John Cage’s poetry comes to mind, and I recite ‘I have nothing to say / and I am saying it / and that is poetry’ mindfully while swimming trying to un-mind. Another – 'There is poetry / as soon as we / realise that we / possess nothing' – while swimming in a line, out into the darkness away from the moon. I reflect on the darkness and think upon moonlight – reflecting the sun and shining up the earth with borrowed light. I hope we get some tonight. Another John Cage poem – ‘Be open to whatever come next’. Caught in a John Cage cage in the lake, waiting for the moonlight.

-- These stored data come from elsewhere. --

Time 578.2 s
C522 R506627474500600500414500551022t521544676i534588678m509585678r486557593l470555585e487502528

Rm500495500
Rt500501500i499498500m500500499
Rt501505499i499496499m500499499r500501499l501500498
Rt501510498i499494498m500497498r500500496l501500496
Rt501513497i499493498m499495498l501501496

Cage again – 'Things - Art - Same Things from another point of view'. Swimming in a straight line across the lake – thinking of Paik’s 'Zen for Head', a zen line painted straight by Paik in black ink using his neck tie as brush, and his head, dipped in a bucket of ink, as the ink well. Rather than dipping my head in black ink tonight, I prefer to dip my body in lake water. Dipping and swimming in a straight line, I have caught up with Jeremy. We chat and watch the moon shadows of Judy and Kristie, who are swimming ahead. Swimming back, the moon makes a glorious showing, out from the low cloud and into the clear bright night sky. It has all been worth it, as we climb the moon's silver ladder just thrown down for us. Tonight, John Cage and Nam June Paik brought zen to the moonswim; it would have been wonderful however it unfurled, but the moon-show was spectacular. Approaching shore I finally get a short zen moment as I muse that, in the water right now, the very right-now, I possess nothing and have everything.